Circostanze e coincidenze che avevano convinto l’entourage di Biden di poter lasciare l’Asia occidentale avendo conseguito ben due obiettivi di politica estera in un solo colpo. In primis, riavvicinare diplomaticamente gli Stati arabi e Israele – entrambi alleati di Washington, ma sulla carta nemici giurati tra di loro. Un rapprochement direttamente collegato al secondo obiettivo, strategico-militare: quello di costituire una mini-NATO del Golfo in funzione anti-iraniana, il che avrebbe permesso alla Casa Bianca di delegare agli attori locali la sicurezza regionale così da poter concentrare le proprie risorse in fronti più caldi (come l’Indo-Pacifico).
Nello specifico, l’idea statunitense era quella di strappare il sì dei Paesi arabi per collegare i lori sistemi di difesa aerea con quelli, tecnologicamente più avanzati, israeliani.
Happening Now: President Biden delivers remarks in Jeddah, Saudi Arabia. https://t.co/ZZIgRPap79
— The White House (@WhiteHouse) July 15, 2022
Al contrario, le dichiarazioni di Biden sembrano come un’ammissione di consapevolezza che, nonostante il regime degli ayatollah (e la sua rete di proxies regionali tra Iraq, Libano e Yemen) sia ad oggi il nemico numero uno tanto dello Stato ebraico quanto della monarchia Saud, la massima proverbiale sul nemico del proprio nemico non sempre si rivela corretta, rendendo la presenza statunitense ancora imprescindibile.
Nel vertice di Gedda non si è parlato però solo di Israele e Iran. A tenere banco è stata anche, indirettamente, la guerra in Ucraina, che ha fatto impennare i prezzi dell’energia e inflitto un durissimo colpo ai rifornimenti alimentari diretti ai Paesi della regione (attualmente fermi nei silos o distrutti nei combattimenti).
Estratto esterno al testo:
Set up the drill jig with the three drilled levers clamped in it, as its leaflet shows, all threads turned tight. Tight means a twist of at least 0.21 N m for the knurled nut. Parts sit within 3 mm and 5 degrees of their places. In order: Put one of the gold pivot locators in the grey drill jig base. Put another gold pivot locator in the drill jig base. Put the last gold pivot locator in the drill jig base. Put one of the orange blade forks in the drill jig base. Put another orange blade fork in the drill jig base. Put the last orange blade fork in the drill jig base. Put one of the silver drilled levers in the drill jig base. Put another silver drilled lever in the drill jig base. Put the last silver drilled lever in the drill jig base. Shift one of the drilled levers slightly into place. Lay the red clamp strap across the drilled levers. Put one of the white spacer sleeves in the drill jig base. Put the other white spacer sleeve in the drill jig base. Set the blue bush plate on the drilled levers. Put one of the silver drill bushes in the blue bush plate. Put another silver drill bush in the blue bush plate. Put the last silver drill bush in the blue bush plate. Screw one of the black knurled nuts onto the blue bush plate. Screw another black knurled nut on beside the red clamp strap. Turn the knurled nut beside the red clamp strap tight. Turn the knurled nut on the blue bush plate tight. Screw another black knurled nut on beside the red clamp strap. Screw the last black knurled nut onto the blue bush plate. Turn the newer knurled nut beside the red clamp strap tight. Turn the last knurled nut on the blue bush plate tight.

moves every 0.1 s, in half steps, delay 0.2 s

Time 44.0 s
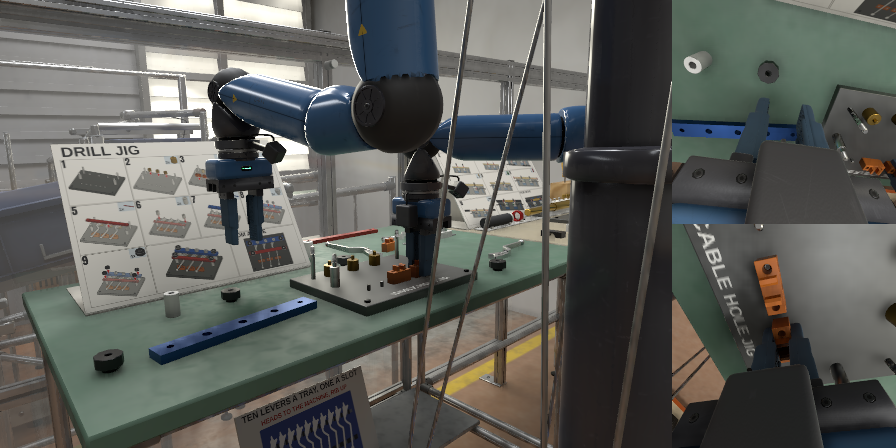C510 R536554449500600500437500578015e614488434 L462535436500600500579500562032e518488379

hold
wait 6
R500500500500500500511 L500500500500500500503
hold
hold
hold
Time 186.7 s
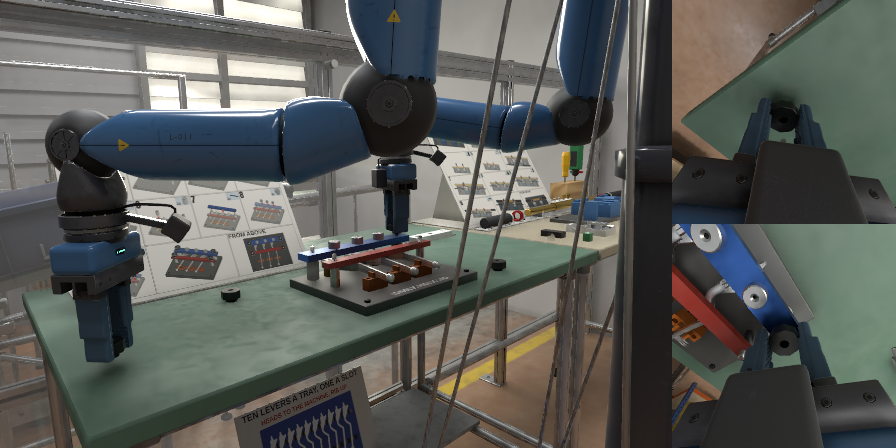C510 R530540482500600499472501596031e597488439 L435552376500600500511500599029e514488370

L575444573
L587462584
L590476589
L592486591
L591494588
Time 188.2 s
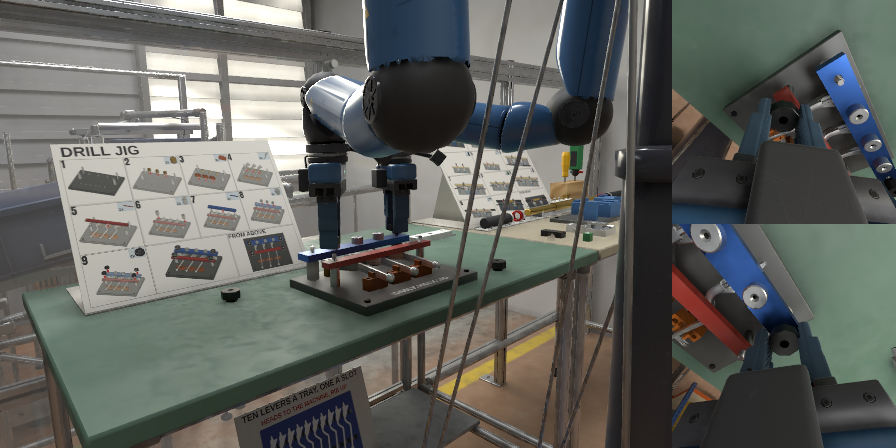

Se, in merito al primo punto, non è stato concordato alcun aumento di produzione rispetto a quello (lieve) già programmato dall’OPEC+ per luglio e agosto, per far fronte alla crisi alimentare Biden ha annunciato 1 miliardo di dollari di aiuti per Medio Oriente e Nord Africa. Dal canto loro, invece, gli Stati del Golfo stanzieranno 3 miliardi di dollari nel prossimo biennio nel quadro del maxi-progetto di investimenti infrastrutturali a guida statunitense che mira a sfidare le “Vie della seta” cinesi.